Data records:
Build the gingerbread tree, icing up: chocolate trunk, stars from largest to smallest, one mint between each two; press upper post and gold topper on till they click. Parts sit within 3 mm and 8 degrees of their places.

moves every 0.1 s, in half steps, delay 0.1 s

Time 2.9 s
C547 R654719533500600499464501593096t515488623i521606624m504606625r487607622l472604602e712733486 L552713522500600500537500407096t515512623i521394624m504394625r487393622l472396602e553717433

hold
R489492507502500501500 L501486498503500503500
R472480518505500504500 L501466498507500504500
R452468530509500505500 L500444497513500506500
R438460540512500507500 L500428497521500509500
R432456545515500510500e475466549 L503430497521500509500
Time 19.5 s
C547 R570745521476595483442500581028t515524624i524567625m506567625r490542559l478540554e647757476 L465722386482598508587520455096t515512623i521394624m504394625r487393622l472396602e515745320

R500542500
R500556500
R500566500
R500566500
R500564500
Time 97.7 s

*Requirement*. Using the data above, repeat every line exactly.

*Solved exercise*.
Build the gingerbread tree, icing up: chocolate trunk, stars from largest to smallest, one mint between each two; press upper post and gold topper on till they click. Parts sit within 3 mm and 8 degrees of their places.

moves every 0.1 s, in half steps, delay 0.1 s

Time 2.9 s
C547 R654719533500600499464501593096t515488623i521606624m504606625r487607622l472604602e712733486 L552713522500600500537500407096t515512623i521394624m504394625r487393622l472396602e553717433

hold
R489492507502500501500 L501486498503500503500
R472480518505500504500 L501466498507500504500
R452468530509500505500 L500444497513500506500
R438460540512500507500 L500428497521500509500
R432456545515500510500e475466549 L503430497521500509500
Time 19.5 s
C547 R570745521476595483442500581028t515524624i524567625m506567625r490542559l478540554e647757476 L465722386482598508587520455096t515512623i521394624m504394625r487393622l472396602e515745320

R500542500
R500556500
R500566500
R500566500
R500564500
Time 97.7 s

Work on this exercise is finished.